[Public]
Hi,
After investigating quite some time on this issue, found freeze problem is not with the amdgpu part of buddy allocator patch as the patch doesn’t throw any issues when applied separately on top of the stable base of drm-next. After digging more into this issue, the below patch seems to be the cause of this problem,
drm/ttm: rework bulk move handling v5 https://cgit.freedesktop.org/drm/drm/commit/?id=fee2ede155423b0f7a559050a397...
when this patch applied on top of the stable (working version) of drm-next without buddy allocator patch, we can see multiple issues listed below, each thrown randomly at every GravityMark run, 1. general protection fault at ttm_lru_bulk_move_tail() 2. NULL pointer deference at ttm_lru_bulk_move_tail() 3. NULL pointer deference at ttm_resource_init().
Regards, Arun. -----Original Message----- From: Alex Deucher alexdeucher@gmail.com Sent: Monday, May 16, 2022 8:36 PM To: Mike Lothian mike@fireburn.co.uk Cc: Paneer Selvam, Arunpravin Arunpravin.PaneerSelvam@amd.com; Intel Graphics Development intel-gfx@lists.freedesktop.org; amd-gfx list amd-gfx@lists.freedesktop.org; Maling list - DRI developers dri-devel@lists.freedesktop.org; Deucher, Alexander Alexander.Deucher@amd.com; Koenig, Christian Christian.Koenig@amd.com; Matthew Auld matthew.auld@intel.com Subject: Re: [PATCH v12] drm/amdgpu: add drm buddy support to amdgpu
On Mon, May 16, 2022 at 8:40 AM Mike Lothian mike@fireburn.co.uk wrote:
Hi
The merge window for 5.19 will probably be opening next week, has there been any progress with this bug?
It took a while to find a combination of GPUs that would repro the issue, but now that we can, it is still being investigated.
Alex
Thanks
Mike
On Mon, 2 May 2022 at 17:31, Mike Lothian mike@fireburn.co.uk wrote:
On Mon, 2 May 2022 at 16:54, Arunpravin Paneer Selvam arunpravin.paneerselvam@amd.com wrote:
On 5/2/2022 8:41 PM, Mike Lothian wrote:
On Wed, 27 Apr 2022 at 12:55, Mike Lothian mike@fireburn.co.uk wrote:
On Tue, 26 Apr 2022 at 17:36, Christian König christian.koenig@amd.com wrote:
Hi Mike,
sounds like somehow stitching together the SG table for PRIME doesn't work any more with this patch.
Can you try with P2P DMA disabled?
-CONFIG_PCI_P2PDMA=y +# CONFIG_PCI_P2PDMA is not set
If that's what you're meaning, then there's no difference, I'll upload my dmesg to the gitlab issue
Apart from that can you take a look Arun?
Thanks, Christian.
Hi
Have you had any success in replicating this?

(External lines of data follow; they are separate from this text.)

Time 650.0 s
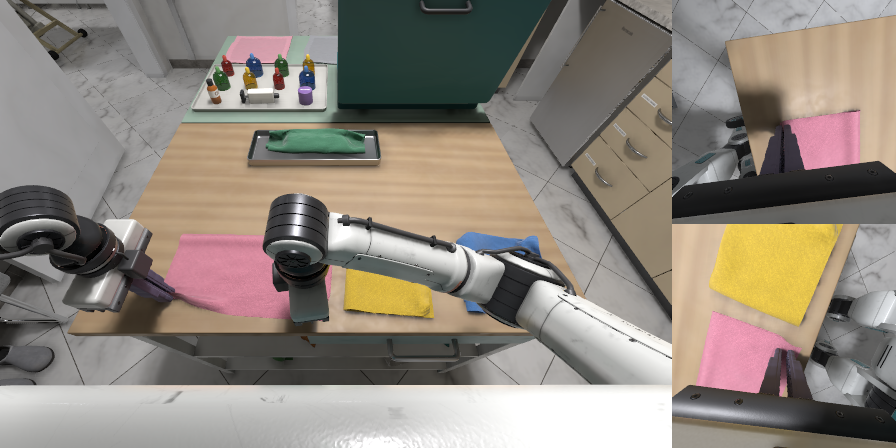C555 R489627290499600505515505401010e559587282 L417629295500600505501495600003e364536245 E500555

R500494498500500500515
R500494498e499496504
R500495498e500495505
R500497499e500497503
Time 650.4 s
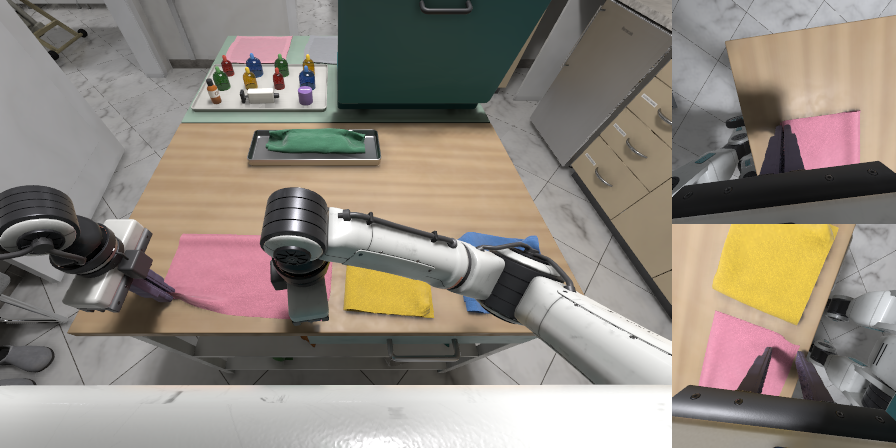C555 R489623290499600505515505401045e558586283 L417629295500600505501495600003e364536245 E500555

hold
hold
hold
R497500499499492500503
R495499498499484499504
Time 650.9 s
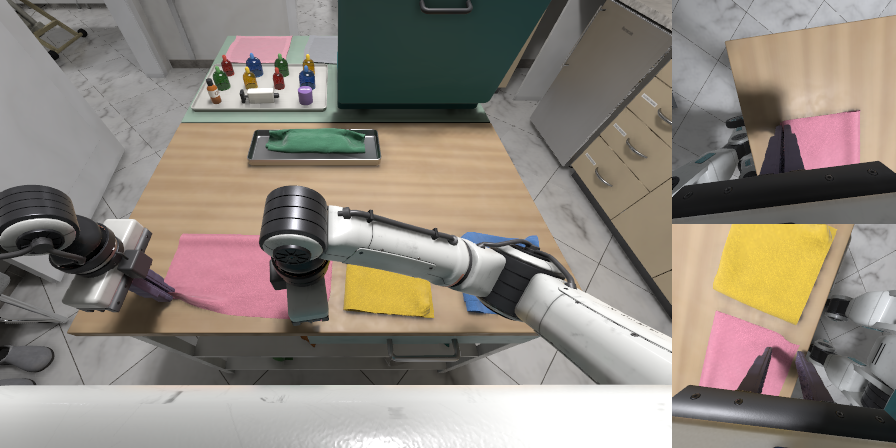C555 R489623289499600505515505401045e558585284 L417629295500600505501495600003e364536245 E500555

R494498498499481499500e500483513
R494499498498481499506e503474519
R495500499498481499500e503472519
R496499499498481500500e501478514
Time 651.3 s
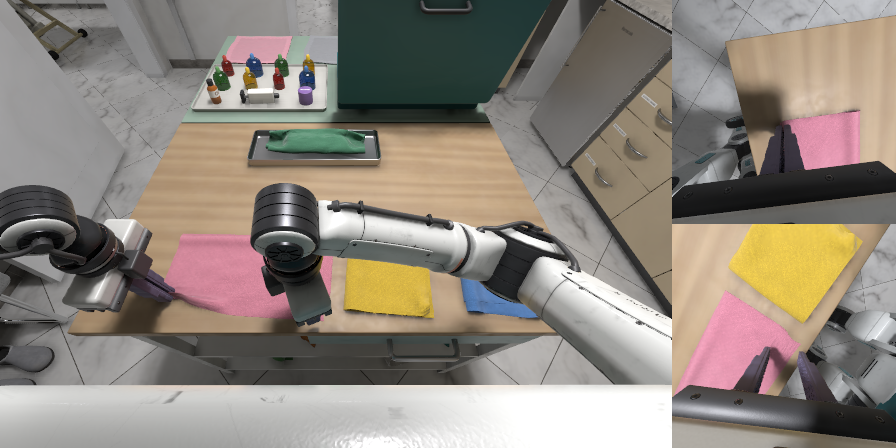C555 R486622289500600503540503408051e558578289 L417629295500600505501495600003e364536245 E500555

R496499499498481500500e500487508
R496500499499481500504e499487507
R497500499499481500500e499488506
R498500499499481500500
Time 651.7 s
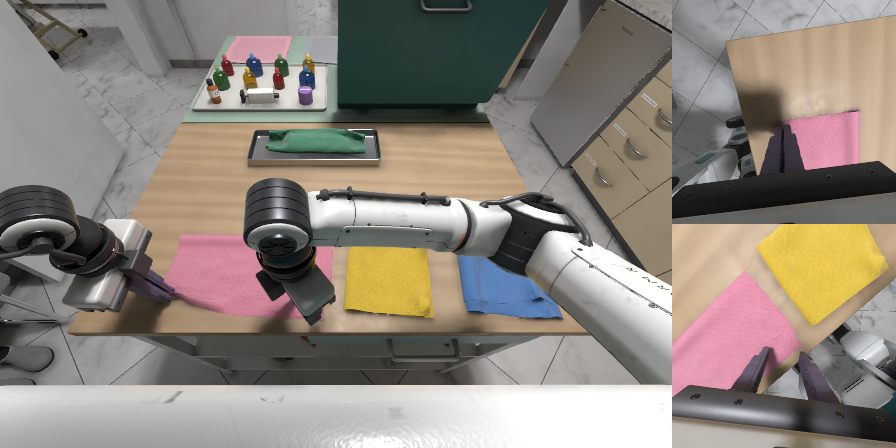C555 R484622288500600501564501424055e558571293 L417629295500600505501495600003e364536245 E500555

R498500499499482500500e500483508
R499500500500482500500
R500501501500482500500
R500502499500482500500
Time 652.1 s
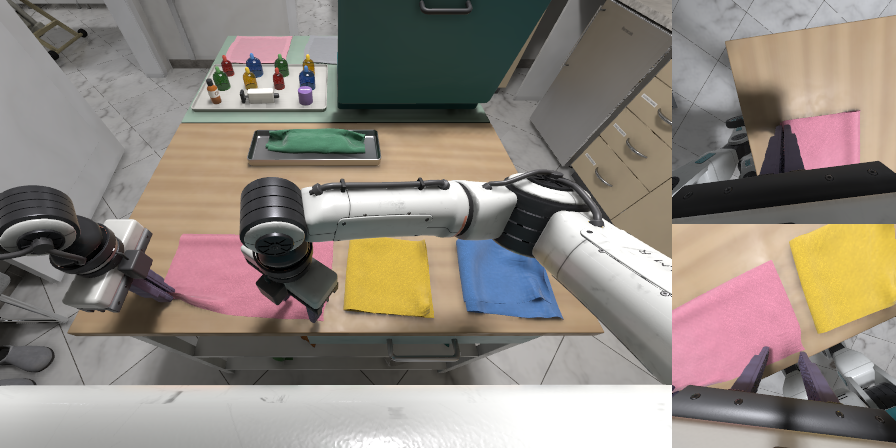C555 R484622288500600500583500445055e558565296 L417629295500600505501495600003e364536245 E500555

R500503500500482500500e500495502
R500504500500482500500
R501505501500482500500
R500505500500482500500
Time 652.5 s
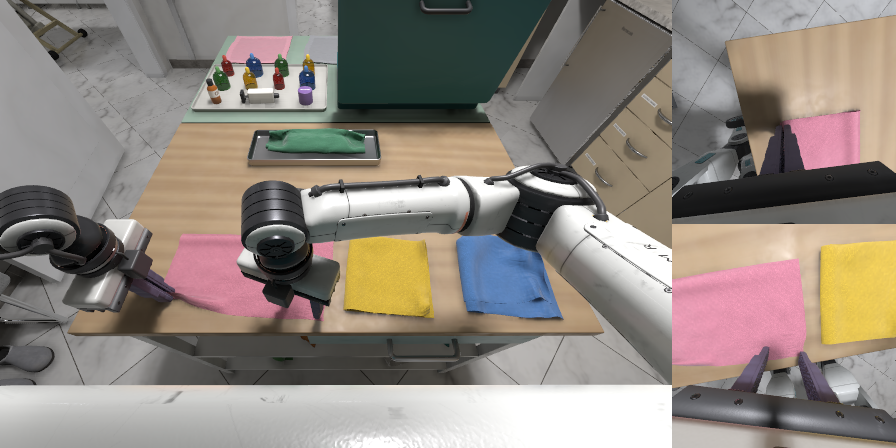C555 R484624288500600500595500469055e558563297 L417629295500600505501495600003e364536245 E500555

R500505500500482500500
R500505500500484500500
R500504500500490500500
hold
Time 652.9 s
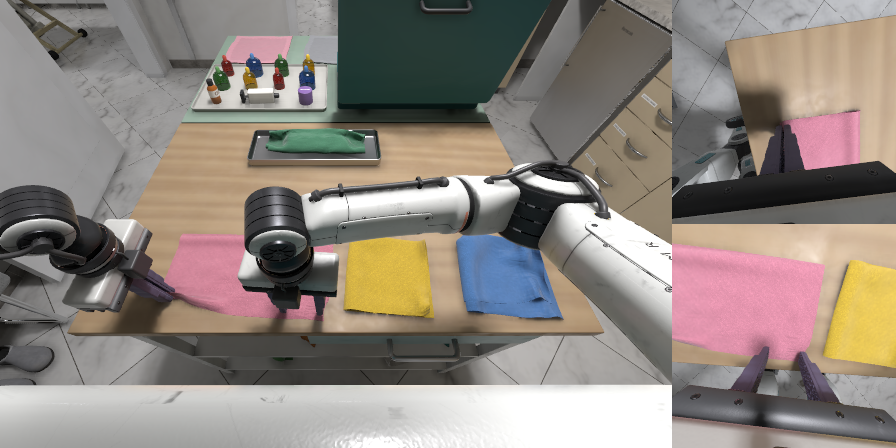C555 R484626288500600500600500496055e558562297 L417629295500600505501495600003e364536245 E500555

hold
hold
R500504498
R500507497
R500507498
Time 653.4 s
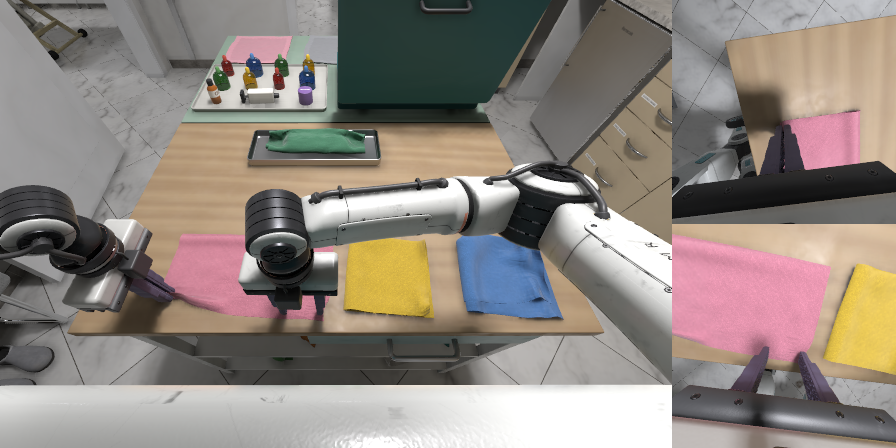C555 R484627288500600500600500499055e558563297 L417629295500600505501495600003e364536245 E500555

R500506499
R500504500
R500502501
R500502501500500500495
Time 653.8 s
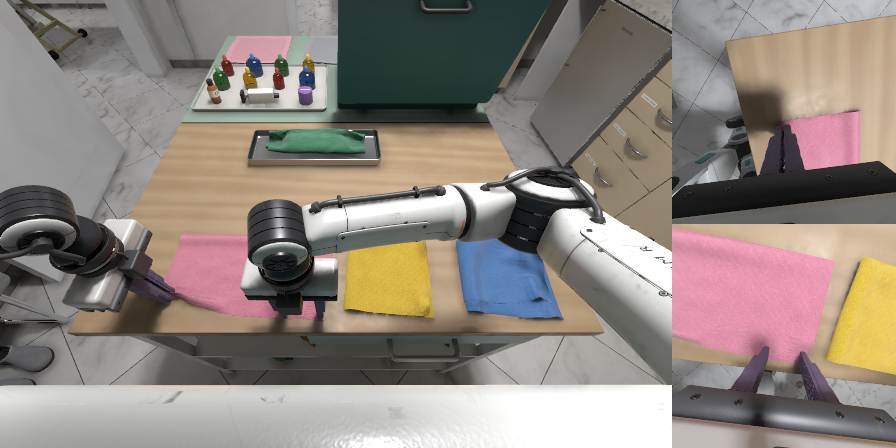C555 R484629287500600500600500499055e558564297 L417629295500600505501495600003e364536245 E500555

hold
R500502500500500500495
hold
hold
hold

Hi Mike, I couldn't replicate on my Raven APU machine. I see you have 2 cards initialized, one is Renoir and the other is Navy Flounder. Could you give some more details, are you running Gravity Mark on Renoir and what is your system RAM configuration?
Cheers
Mike
Hi
It's a PRIME laptop, it failed on the RENOIR too, it caused a lockup, but systemd managed to capture it, I'll attach it to the issue
I've got 64GB RAM, the 6800M has 12GB VRAM
Cheers
Mike